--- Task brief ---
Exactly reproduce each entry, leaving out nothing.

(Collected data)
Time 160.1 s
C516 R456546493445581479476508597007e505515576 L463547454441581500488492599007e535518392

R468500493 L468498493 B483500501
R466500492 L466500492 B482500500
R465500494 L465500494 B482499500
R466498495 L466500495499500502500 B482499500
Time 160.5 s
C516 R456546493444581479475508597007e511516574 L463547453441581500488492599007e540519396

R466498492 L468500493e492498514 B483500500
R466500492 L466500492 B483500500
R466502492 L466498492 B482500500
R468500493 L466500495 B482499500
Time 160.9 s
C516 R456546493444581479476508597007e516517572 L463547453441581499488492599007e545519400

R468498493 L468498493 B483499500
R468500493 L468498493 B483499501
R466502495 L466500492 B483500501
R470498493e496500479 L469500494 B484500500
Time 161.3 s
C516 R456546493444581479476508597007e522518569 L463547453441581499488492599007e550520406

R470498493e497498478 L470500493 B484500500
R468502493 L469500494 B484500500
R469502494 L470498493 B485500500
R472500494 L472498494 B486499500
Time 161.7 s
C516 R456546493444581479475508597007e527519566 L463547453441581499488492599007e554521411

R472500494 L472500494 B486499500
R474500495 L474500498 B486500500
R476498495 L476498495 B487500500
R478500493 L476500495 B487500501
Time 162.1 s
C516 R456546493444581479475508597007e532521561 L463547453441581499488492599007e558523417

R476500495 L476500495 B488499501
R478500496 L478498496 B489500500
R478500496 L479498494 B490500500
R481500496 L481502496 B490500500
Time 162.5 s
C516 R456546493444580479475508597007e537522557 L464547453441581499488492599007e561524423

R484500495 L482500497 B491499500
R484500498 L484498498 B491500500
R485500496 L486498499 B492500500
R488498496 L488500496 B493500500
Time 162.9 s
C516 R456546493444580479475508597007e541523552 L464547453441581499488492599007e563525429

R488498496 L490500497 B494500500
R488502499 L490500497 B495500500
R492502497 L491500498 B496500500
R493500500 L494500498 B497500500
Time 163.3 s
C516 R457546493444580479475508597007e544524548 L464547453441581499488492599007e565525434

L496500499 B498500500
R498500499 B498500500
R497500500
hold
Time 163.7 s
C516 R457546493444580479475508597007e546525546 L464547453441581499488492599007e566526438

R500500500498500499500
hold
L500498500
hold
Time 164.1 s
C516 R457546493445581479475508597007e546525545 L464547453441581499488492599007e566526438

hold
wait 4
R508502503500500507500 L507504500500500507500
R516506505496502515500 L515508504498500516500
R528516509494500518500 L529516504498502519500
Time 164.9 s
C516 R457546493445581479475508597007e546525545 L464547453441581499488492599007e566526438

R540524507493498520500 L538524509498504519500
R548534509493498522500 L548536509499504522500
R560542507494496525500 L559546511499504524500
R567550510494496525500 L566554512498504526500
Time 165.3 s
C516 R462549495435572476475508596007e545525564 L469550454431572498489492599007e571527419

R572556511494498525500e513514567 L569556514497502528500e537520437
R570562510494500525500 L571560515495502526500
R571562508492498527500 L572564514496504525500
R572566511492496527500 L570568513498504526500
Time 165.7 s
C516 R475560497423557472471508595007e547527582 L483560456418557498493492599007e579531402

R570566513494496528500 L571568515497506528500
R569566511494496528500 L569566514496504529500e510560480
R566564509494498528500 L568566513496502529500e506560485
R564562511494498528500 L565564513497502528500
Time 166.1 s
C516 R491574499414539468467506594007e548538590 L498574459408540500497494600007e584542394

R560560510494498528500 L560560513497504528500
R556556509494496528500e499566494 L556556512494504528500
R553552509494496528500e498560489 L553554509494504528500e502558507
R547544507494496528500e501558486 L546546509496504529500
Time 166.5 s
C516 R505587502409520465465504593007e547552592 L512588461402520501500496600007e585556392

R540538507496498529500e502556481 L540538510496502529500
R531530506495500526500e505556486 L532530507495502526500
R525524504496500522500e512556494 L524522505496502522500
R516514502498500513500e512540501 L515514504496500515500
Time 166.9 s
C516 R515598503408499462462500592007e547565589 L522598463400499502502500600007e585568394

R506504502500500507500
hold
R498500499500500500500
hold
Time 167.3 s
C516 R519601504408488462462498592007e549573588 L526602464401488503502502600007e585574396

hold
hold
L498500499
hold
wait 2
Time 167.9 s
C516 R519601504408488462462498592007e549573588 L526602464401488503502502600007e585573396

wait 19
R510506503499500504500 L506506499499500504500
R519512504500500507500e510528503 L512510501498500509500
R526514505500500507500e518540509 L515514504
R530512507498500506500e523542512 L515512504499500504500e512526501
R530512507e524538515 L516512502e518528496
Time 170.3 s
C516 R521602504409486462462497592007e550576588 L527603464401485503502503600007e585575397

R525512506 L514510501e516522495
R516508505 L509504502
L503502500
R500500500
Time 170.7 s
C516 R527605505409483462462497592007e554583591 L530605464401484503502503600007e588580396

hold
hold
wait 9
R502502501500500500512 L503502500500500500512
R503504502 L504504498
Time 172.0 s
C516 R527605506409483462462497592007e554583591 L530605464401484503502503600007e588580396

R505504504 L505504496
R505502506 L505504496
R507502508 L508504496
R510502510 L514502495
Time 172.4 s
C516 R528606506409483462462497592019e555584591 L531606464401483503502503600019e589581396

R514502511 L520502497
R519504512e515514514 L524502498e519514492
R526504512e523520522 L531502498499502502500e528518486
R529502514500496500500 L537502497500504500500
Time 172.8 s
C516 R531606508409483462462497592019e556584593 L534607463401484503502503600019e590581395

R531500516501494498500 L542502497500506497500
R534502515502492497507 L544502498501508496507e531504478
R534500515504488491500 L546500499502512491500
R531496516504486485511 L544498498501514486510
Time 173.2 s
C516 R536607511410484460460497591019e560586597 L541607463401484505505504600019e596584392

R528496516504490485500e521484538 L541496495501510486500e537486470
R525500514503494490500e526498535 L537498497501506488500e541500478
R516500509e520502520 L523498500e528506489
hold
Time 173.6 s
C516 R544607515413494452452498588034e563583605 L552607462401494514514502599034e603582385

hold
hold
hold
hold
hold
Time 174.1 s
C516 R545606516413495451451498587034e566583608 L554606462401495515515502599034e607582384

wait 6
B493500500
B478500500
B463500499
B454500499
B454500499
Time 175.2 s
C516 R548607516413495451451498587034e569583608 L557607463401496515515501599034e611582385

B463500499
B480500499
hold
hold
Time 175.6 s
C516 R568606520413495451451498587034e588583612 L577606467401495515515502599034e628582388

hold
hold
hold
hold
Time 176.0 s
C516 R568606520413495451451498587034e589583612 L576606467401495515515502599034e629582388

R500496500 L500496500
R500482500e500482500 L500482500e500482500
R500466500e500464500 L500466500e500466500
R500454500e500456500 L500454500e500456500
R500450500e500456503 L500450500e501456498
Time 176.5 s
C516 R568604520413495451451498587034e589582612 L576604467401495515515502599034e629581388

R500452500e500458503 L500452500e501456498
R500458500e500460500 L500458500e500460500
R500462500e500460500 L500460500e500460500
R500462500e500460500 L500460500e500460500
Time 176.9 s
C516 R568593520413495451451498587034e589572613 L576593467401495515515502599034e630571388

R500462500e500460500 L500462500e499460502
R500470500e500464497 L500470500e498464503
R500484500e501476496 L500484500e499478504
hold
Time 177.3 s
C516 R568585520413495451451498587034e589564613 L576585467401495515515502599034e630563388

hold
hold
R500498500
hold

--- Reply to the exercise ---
Time 160.1 s
C516 R456546493445581479476508597007e505515576 L463547454441581500488492599007e535518392

R468500493 L468498493 B483500501
R466500492 L466500492 B482500500
R465500494 L465500494 B482499500
R466498495 L466500495499500502500 B482499500
Time 160.5 s
C516 R456546493444581479475508597007e511516574 L463547453441581500488492599007e540519396

R466498492 L468500493e492498514 B483500500
R466500492 L466500492 B483500500
R466502492 L466498492 B482500500
R468500493 L466500495 B482499500
Time 160.9 s
C516 R456546493444581479476508597007e516517572 L463547453441581499488492599007e545519400

R468498493 L468498493 B483499500
R468500493 L468498493 B483499501
R466502495 L466500492 B483500501
R470498493e496500479 L469500494 B484500500
Time 161.3 s
C516 R456546493444581479476508597007e522518569 L463547453441581499488492599007e550520406

R470498493e497498478 L470500493 B484500500
R468502493 L469500494 B484500500
R469502494 L470498493 B485500500
R472500494 L472498494 B486499500
Time 161.7 s
C516 R456546493444581479475508597007e527519566 L463547453441581499488492599007e554521411

R472500494 L472500494 B486499500
R474500495 L474500498 B486500500
R476498495 L476498495 B487500500
R478500493 L476500495 B487500501
Time 162.1 s
C516 R456546493444581479475508597007e532521561 L463547453441581499488492599007e558523417

R476500495 L476500495 B488499501
R478500496 L478498496 B489500500
R478500496 L479498494 B490500500
R481500496 L481502496 B490500500
Time 162.5 s
C516 R456546493444580479475508597007e537522557 L464547453441581499488492599007e561524423

R484500495 L482500497 B491499500
R484500498 L484498498 B491500500
R485500496 L486498499 B492500500
R488498496 L488500496 B493500500
Time 162.9 s
C516 R456546493444580479475508597007e541523552 L464547453441581499488492599007e563525429

R488498496 L490500497 B494500500
R488502499 L490500497 B495500500
R492502497 L491500498 B496500500
R493500500 L494500498 B497500500
Time 163.3 s
C516 R457546493444580479475508597007e544524548 L464547453441581499488492599007e565525434

L496500499 B498500500
R498500499 B498500500
R497500500
hold
Time 163.7 s
C516 R457546493444580479475508597007e546525546 L464547453441581499488492599007e566526438

R500500500498500499500
hold
L500498500
hold
Time 164.1 s
C516 R457546493445581479475508597007e546525545 L464547453441581499488492599007e566526438

hold
wait 4
R508502503500500507500 L507504500500500507500
R516506505496502515500 L515508504498500516500
R528516509494500518500 L529516504498502519500
Time 164.9 s
C516 R457546493445581479475508597007e546525545 L464547453441581499488492599007e566526438

R540524507493498520500 L538524509498504519500
R548534509493498522500 L548536509499504522500
R560542507494496525500 L559546511499504524500
R567550510494496525500 L566554512498504526500
Time 165.3 s
C516 R462549495435572476475508596007e545525564 L469550454431572498489492599007e571527419

R572556511494498525500e513514567 L569556514497502528500e537520437
R570562510494500525500 L571560515495502526500
R571562508492498527500 L572564514496504525500
R572566511492496527500 L570568513498504526500
Time 165.7 s
C516 R475560497423557472471508595007e547527582 L483560456418557498493492599007e579531402

R570566513494496528500 L571568515497506528500
R569566511494496528500 L569566514496504529500e510560480
R566564509494498528500 L568566513496502529500e506560485
R564562511494498528500 L565564513497502528500
Time 166.1 s
C516 R491574499414539468467506594007e548538590 L498574459408540500497494600007e584542394

R560560510494498528500 L560560513497504528500
R556556509494496528500e499566494 L556556512494504528500
R553552509494496528500e498560489 L553554509494504528500e502558507
R547544507494496528500e501558486 L546546509496504529500
Time 166.5 s
C516 R505587502409520465465504593007e547552592 L512588461402520501500496600007e585556392

R540538507496498529500e502556481 L540538510496502529500
R531530506495500526500e505556486 L532530507495502526500
R525524504496500522500e512556494 L524522505496502522500
R516514502498500513500e512540501 L515514504496500515500
Time 166.9 s
C516 R515598503408499462462500592007e547565589 L522598463400499502502500600007e585568394

R506504502500500507500
hold
R498500499500500500500
hold
Time 167.3 s
C516 R519601504408488462462498592007e549573588 L526602464401488503502502600007e585574396

hold
hold
L498500499
hold
wait 2
Time 167.9 s
C516 R519601504408488462462498592007e549573588 L526602464401488503502502600007e585573396

wait 19
R510506503499500504500 L506506499499500504500
R519512504500500507500e510528503 L512510501498500509500
R526514505500500507500e518540509 L515514504
R530512507498500506500e523542512 L515512504499500504500e512526501
R530512507e524538515 L516512502e518528496
Time 170.3 s
C516 R521602504409486462462497592007e550576588 L527603464401485503502503600007e585575397

R525512506 L514510501e516522495
R516508505 L509504502
L503502500
R500500500
Time 170.7 s
C516 R527605505409483462462497592007e554583591 L530605464401484503502503600007e588580396

hold
hold
wait 9
R502502501500500500512 L503502500500500500512
R503504502 L504504498
Time 172.0 s
C516 R527605506409483462462497592007e554583591 L530605464401484503502503600007e588580396

R505504504 L505504496
R505502506 L505504496
R507502508 L508504496
R510502510 L514502495
Time 172.4 s
C516 R528606506409483462462497592019e555584591 L531606464401483503502503600019e589581396

R514502511 L520502497
R519504512e515514514 L524502498e519514492
R526504512e523520522 L531502498499502502500e528518486
R529502514500496500500 L537502497500504500500
Time 172.8 s
C516 R531606508409483462462497592019e556584593 L534607463401484503502503600019e590581395

R531500516501494498500 L542502497500506497500
R534502515502492497507 L544502498501508496507e531504478
R534500515504488491500 L546500499502512491500
R531496516504486485511 L544498498501514486510
Time 173.2 s
C516 R536607511410484460460497591019e560586597 L541607463401484505505504600019e596584392

R528496516504490485500e521484538 L541496495501510486500e537486470
R525500514503494490500e526498535 L537498497501506488500e541500478
R516500509e520502520 L523498500e528506489
hold
Time 173.6 s
C516 R544607515413494452452498588034e563583605 L552607462401494514514502599034e603582385

hold
hold
hold
hold
hold
Time 174.1 s
C516 R545606516413495451451498587034e566583608 L554606462401495515515502599034e607582384

wait 6
B493500500
B478500500
B463500499
B454500499
B454500499
Time 175.2 s
C516 R548607516413495451451498587034e569583608 L557607463401496515515501599034e611582385

B463500499
B480500499
hold
hold
Time 175.6 s
C516 R568606520413495451451498587034e588583612 L577606467401495515515502599034e628582388

hold
hold
hold
hold
Time 176.0 s
C516 R568606520413495451451498587034e589583612 L576606467401495515515502599034e629582388

R500496500 L500496500
R500482500e500482500 L500482500e500482500
R500466500e500464500 L500466500e500466500
R500454500e500456500 L500454500e500456500
R500450500e500456503 L500450500e501456498
Time 176.5 s
C516 R568604520413495451451498587034e589582612 L576604467401495515515502599034e629581388

R500452500e500458503 L500452500e501456498
R500458500e500460500 L500458500e500460500
R500462500e500460500 L500460500e500460500
R500462500e500460500 L500460500e500460500
Time 176.9 s
C516 R568593520413495451451498587034e589572613 L576593467401495515515502599034e630571388

R500462500e500460500 L500462500e499460502
R500470500e500464497 L500470500e498464503
R500484500e501476496 L500484500e499478504
hold
Time 177.3 s
C516 R568585520413495451451498587034e589564613 L576585467401495515515502599034e630563388

hold
hold
R500498500
hold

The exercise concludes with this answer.